The cost will be with no changes or .85 with changes.
Not only is it expected that ABULCs will have immediate popularity for those seeking to incorporate new hybrid entities, but also that many NSULCs may convert themselves to ABULCs by continuing under the ABCA. Practitioners should note that the shareholder liability provisions for ABULCs are different from those that apply to NSULCs.
While the relatively low tax rates enjoyed in the province of Alberta (note also that there are no provincial capital or sales taxes of general application), the strong business community and levels of commerce in Alberta and the high administrative and incorporation fees charged under the NSCA are expected to fuel the demand for ABULCs, many consider that ABULCs may be preferred over NSULCs because of the differences between the governing statutes. NSULC shareholders have unlimited liability to the creditors on the wind-up of an NSULC if the assets are insufficient to pay its debts and liabilities on dissolution.

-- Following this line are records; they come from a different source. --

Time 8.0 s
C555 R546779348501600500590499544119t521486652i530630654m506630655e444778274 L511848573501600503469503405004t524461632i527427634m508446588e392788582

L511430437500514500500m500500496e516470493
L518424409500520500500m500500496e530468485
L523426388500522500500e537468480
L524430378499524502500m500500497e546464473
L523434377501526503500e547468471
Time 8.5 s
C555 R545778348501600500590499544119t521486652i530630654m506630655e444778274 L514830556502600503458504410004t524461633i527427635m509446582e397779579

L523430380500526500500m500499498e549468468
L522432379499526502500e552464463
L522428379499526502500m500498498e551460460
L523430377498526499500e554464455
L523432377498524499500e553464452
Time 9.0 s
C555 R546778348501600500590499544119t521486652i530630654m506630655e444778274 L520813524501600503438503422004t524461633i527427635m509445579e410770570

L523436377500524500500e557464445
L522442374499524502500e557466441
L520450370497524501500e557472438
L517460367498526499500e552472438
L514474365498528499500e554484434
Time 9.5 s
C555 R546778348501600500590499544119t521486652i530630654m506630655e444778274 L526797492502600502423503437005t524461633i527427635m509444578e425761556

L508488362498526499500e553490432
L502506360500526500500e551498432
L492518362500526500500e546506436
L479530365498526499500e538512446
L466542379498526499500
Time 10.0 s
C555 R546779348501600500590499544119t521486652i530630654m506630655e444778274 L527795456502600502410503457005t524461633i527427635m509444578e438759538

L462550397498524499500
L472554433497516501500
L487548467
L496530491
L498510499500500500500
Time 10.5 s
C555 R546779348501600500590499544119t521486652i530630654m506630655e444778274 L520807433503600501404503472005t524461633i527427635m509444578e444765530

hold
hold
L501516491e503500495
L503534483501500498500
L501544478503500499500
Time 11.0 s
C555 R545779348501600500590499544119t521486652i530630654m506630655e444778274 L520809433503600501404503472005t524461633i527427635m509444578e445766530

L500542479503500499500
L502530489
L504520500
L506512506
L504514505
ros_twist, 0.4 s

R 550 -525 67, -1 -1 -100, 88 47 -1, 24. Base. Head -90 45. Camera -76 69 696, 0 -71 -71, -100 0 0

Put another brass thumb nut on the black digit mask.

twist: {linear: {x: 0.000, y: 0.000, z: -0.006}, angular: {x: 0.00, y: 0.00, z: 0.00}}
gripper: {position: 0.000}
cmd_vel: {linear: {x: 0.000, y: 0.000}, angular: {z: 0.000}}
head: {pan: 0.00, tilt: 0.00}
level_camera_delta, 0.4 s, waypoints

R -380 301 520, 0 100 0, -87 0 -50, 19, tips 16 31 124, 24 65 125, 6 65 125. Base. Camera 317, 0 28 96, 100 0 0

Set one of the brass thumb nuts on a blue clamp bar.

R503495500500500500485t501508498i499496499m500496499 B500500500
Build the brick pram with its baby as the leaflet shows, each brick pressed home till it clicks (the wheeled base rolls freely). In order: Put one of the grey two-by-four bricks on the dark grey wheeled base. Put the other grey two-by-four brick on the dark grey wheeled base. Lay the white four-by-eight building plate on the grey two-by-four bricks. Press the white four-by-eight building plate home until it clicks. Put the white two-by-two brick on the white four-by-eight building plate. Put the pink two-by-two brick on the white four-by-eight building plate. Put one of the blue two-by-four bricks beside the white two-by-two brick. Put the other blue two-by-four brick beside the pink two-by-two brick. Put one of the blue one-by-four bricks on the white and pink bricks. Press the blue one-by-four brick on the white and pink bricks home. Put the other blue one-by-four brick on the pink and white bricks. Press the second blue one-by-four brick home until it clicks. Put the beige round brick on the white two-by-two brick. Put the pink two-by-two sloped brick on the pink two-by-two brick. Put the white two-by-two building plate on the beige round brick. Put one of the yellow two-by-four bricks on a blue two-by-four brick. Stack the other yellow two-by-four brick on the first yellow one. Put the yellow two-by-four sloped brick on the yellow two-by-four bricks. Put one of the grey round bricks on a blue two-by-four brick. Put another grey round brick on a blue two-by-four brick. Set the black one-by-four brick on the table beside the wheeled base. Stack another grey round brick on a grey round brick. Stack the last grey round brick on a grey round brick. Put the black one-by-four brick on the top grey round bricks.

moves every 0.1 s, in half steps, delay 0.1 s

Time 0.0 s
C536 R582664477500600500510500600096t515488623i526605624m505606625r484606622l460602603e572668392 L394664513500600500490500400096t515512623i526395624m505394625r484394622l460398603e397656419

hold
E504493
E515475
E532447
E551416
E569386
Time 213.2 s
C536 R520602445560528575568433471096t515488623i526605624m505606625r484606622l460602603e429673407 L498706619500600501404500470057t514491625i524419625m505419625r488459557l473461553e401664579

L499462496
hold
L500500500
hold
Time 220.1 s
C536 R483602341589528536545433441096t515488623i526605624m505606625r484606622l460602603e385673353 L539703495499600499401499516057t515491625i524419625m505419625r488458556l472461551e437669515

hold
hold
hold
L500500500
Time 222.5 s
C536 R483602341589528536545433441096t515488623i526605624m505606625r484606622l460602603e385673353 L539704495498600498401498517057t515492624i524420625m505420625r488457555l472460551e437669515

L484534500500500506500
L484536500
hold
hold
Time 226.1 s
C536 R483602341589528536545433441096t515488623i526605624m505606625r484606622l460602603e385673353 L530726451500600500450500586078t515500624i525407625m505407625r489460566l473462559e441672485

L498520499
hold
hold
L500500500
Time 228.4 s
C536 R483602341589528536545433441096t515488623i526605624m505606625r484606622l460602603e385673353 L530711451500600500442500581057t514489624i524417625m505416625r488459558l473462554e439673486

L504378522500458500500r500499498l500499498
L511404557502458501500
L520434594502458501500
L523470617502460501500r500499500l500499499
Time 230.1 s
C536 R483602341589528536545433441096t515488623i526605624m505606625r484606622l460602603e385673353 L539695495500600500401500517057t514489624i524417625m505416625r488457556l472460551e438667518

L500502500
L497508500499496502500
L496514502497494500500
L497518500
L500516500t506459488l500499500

We can email you an e-invoice – just click on the link to pay it.
Once payment is received, we will complete the return and email back to you a proof of filing.
If you get in the habit of papering meetings right away and keeping your corporate records up to date, it really will not be as onerous as you might think.
This article was originally published in Blakes Bulletin on Cross-Border Tax - May 2005 Article by Doug Richardson and Wanda Rumball, 2005, Blake, Cassels & Graydon LLP Amendments to the Business Corporations Act (Alberta) (the ABCA) providing for the incorporation of unlimited liability corporations are now law.
The introduction of the Alberta unlimited liability corporation (the ABULC) has been anticipated by practitioners for some time.
Specialist advice should be sought about your specific circumstances.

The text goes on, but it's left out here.